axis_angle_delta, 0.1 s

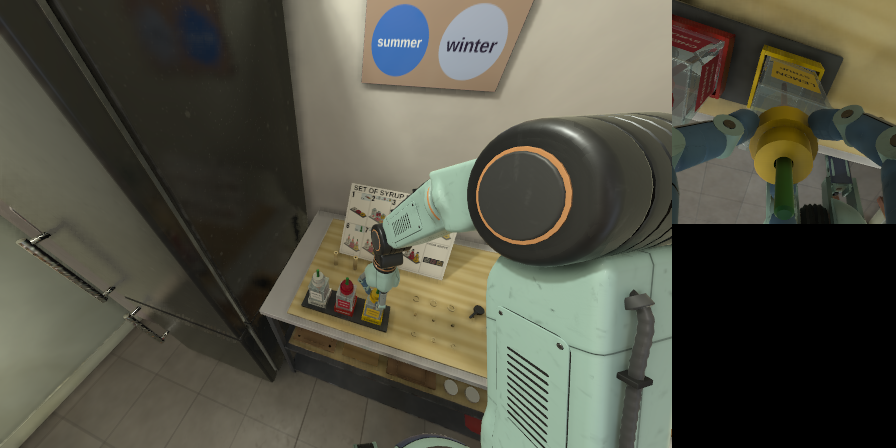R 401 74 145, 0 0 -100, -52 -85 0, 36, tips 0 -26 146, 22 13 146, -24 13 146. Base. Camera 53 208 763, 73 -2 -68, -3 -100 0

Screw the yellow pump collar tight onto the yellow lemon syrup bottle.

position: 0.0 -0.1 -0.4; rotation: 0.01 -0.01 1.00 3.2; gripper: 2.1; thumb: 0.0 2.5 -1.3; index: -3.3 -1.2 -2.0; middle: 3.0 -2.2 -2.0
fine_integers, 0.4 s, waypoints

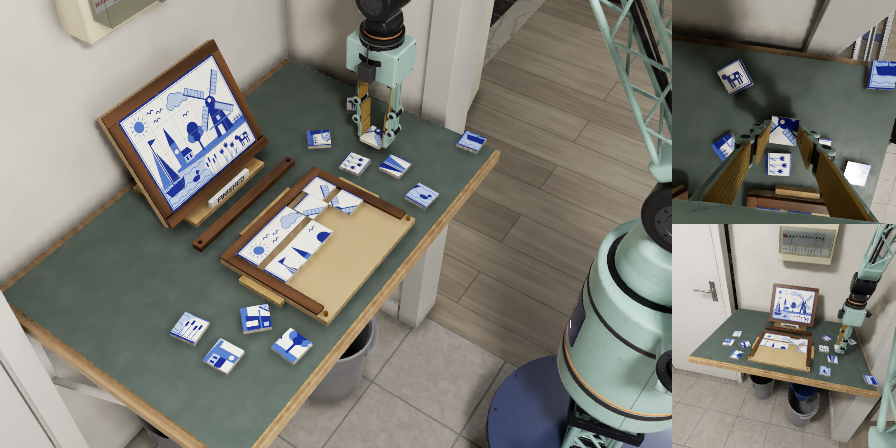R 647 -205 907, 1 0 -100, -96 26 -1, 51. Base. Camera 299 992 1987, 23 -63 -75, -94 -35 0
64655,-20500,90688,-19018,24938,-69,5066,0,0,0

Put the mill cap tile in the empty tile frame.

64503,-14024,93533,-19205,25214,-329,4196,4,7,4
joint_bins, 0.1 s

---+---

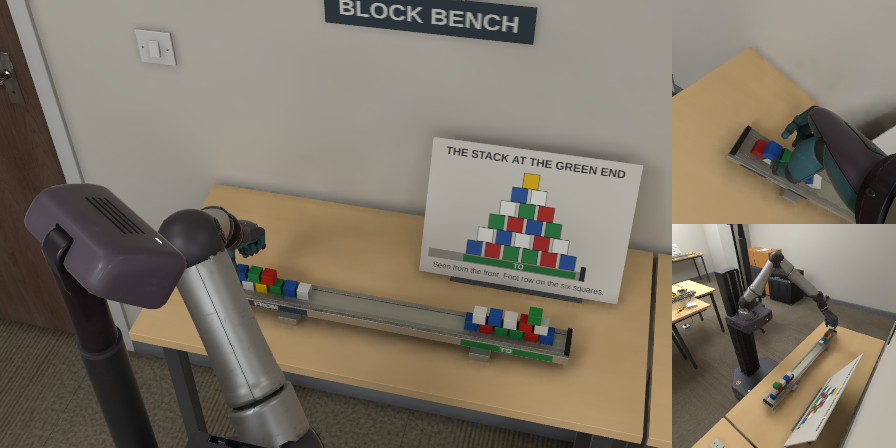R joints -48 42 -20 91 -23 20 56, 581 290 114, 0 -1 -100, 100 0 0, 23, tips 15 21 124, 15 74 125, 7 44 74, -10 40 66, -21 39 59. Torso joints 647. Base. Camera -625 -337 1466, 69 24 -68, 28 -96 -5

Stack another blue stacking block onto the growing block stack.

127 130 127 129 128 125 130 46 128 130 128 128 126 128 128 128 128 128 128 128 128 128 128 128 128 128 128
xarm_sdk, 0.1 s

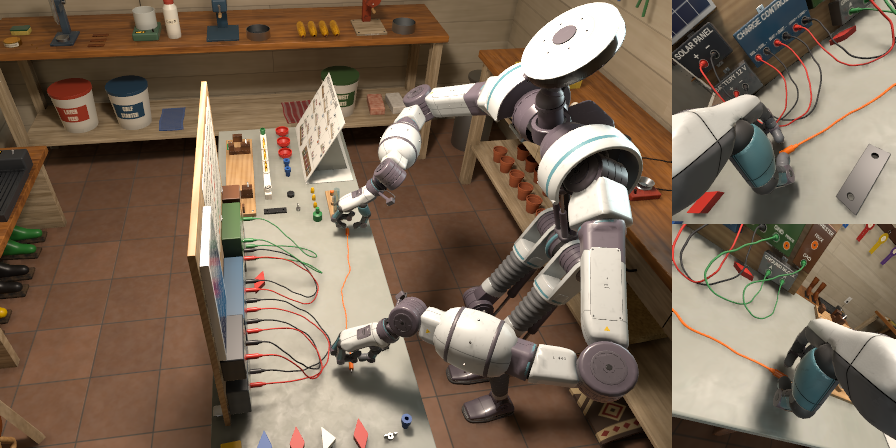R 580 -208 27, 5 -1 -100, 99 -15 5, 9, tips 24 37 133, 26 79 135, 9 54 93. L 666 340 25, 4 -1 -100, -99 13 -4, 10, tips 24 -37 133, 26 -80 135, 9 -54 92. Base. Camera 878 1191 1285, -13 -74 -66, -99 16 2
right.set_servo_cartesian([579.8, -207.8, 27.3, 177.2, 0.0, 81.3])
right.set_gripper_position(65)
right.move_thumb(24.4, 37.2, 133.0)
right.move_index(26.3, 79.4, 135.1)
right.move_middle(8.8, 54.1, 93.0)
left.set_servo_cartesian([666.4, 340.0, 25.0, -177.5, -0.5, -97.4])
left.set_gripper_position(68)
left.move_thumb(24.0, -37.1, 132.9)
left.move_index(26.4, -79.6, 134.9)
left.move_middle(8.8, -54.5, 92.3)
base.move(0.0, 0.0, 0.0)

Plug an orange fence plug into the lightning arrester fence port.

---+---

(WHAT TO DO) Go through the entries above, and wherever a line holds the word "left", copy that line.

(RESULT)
left.set_servo_cartesian([666.4, 340.0, 25.0, -177.5, -0.5, -97.4])
left.set_gripper_position(68)
left.move_thumb(24.0, -37.1, 132.9)
left.move_index(26.4, -79.6, 134.9)
left.move_middle(8.8, -54.5, 92.3)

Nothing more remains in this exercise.